Hard to tell, without seeing it in action. I didn’t try to invent a new algorithm, basically what I did was to read the dragon book VERY closely (this stuff is described in about a paragraph of incomprehensibility) and implement what I found there.

If you want my opinion, I think your algorithm might not produce the optimal DFA, though it looks like it won’t induce errors from a cursory glance. I suggest running some more tests. If you take a look at http://regexvisualizer.apphb.com/ and compare the minimized DFA to what your algorithm generate with some more complex samples you should be able to see if there are any differences. The sample shown here is a bit simple, since it finishes generating in just one pass.

What is guaranteed with the algorithm i present is that it will generate the mathematical optimal DFA with the least amount of states. The inefficiencies it contains is that the generation is not as optimal as it could be, though it is quite good. The result is guaranteed to be optimal though.

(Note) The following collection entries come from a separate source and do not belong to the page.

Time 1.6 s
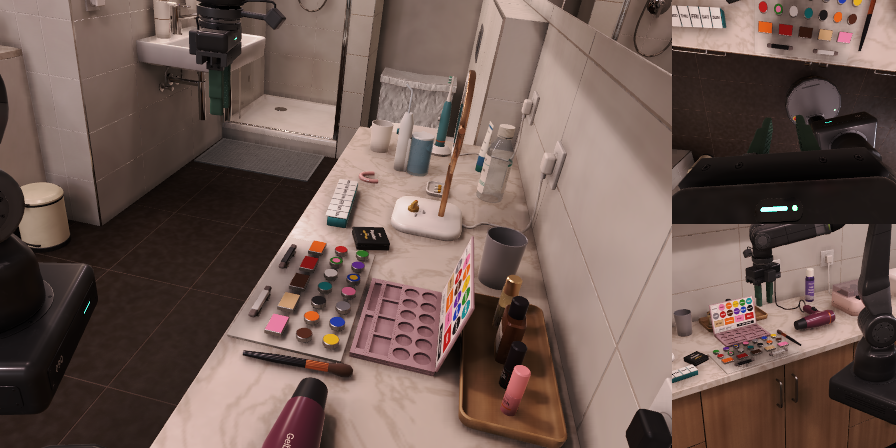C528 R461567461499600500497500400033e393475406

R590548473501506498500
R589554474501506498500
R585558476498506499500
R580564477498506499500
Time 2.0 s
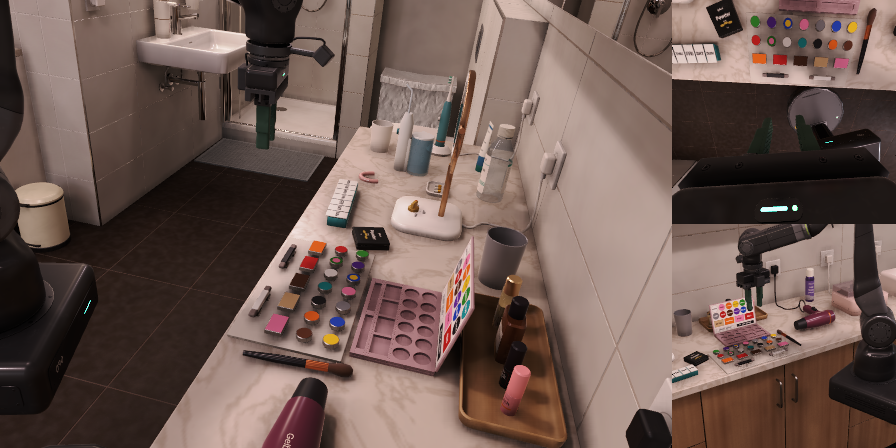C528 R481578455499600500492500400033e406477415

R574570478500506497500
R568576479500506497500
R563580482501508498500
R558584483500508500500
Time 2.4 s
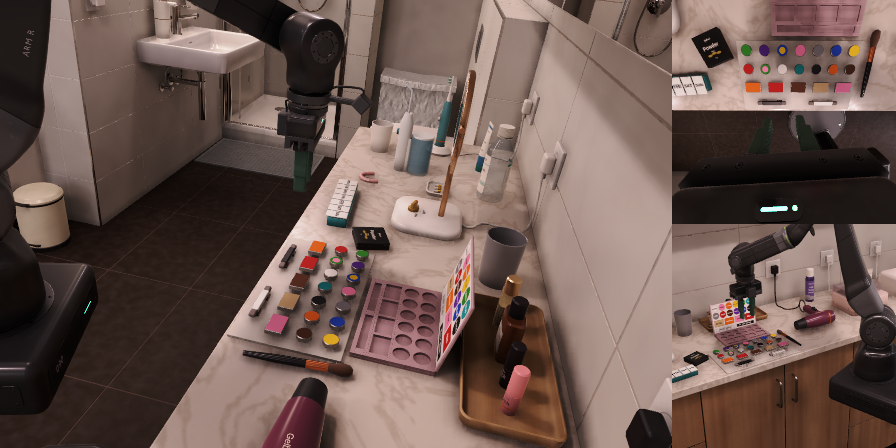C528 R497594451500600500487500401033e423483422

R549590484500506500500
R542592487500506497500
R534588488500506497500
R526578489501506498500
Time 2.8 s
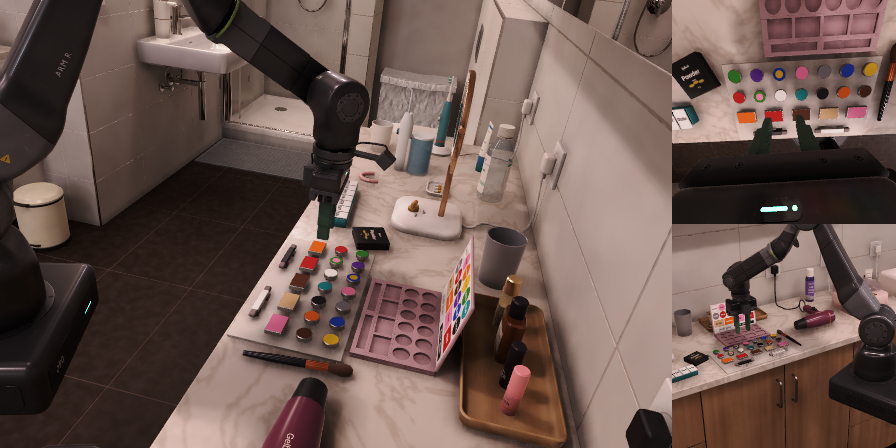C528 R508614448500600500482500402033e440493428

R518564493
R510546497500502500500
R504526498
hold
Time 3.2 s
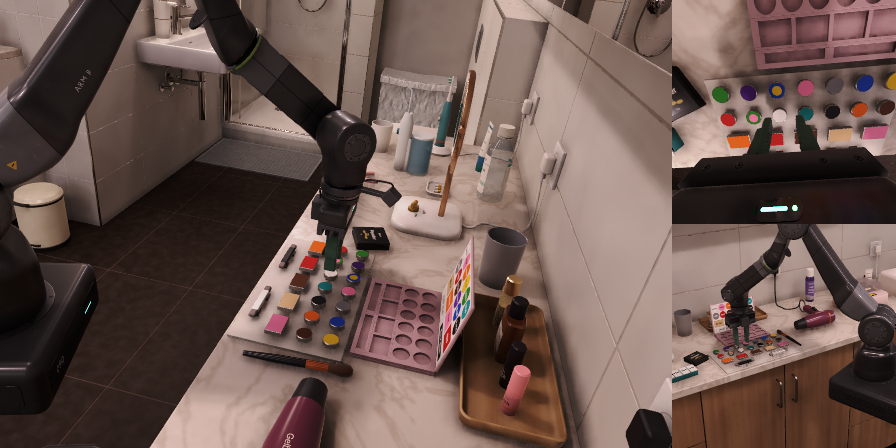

With these algorithms, they are often from the 60s or 70s, which means that the speed and memory impact was of huge concern to the people at that time. Today it might be possible to cheat a bit with the obscene amount of computing power available and do something simpler code-wise but more expensive in regards to computing power.

I tried to use your regexvisualizer to understand whether my solution produces something closer to the minimized DFA produced by your tool and it seems that my algorithm makes it even smaller. I’m disappointed… Here is the regexp that I tested: (a | b)+ (a | b)*, minimized DFA produced by your tool contains 8 states, in the mean time my algorithm produces DFA that contains only 2 states:

{

“START”: [{

"type": "range",

"from": 97,

"to": 98,

"shift": "1"

}],

“1″: [{

“type”: “range”,

“from”: 97,

“to”: 98,

“shift”: “1″

}, {

“shift”: ["ACCEPTED_TOKEN"]

}]

}

I understand that there is differences in the DFA representation which shows redundant circles on the diagram produced by your tool, but still I see that minimized DFA in your case is more complex than mine…

Remove the spaces, the spaces are significant in a regular expression. You’ll see that the it ends up with two states just as you do. (a|b)+(a|b)* is not the same as (a | b)+ (a | b)*

Btw it produces the same result on the last drawing from this post (results in merging s1 + s3 and s2 + s4)

You may like to check for unreachable and dead states also during minimization.

Normally yes, but the method that is used to generate the DFA that is going to be minimized never gives me any unreachable or dead states, so I decided to skip this part of the problem.

Since the DFA always comes from a NFA constructed by thompsons construction from a regular expression which is then converted to a DFA using subset construction you’re not going to see these sort of issues as far as I can tell. I might be wrong though, if there are any examples of a regular expression which generates unreachable states or trap states I would certainly be interested in knowing about it!

I agree, I have the same situation, this algorithm (goto / closure) never produces DFA that has unreachable states.

Answer to your comment about removing the spaces (not sure why Reply button doesn’t appear right there):

You’re absolutely right! The thing is that I’m using my own grammar format which ignores the spaces and forces literals to be enclosed in “…”, that was the thing. Now I see no difference, i. e. DFA minimized using my algorithm is absolutely the same as yours, and it’s a good news of course. The bad thing is that I cannot prove that those are equivalent :(

Grammars are NOT input to DFA recognizers! Grammars are input to DFA generators.

Certainly! Was I unclear anywhere in the post?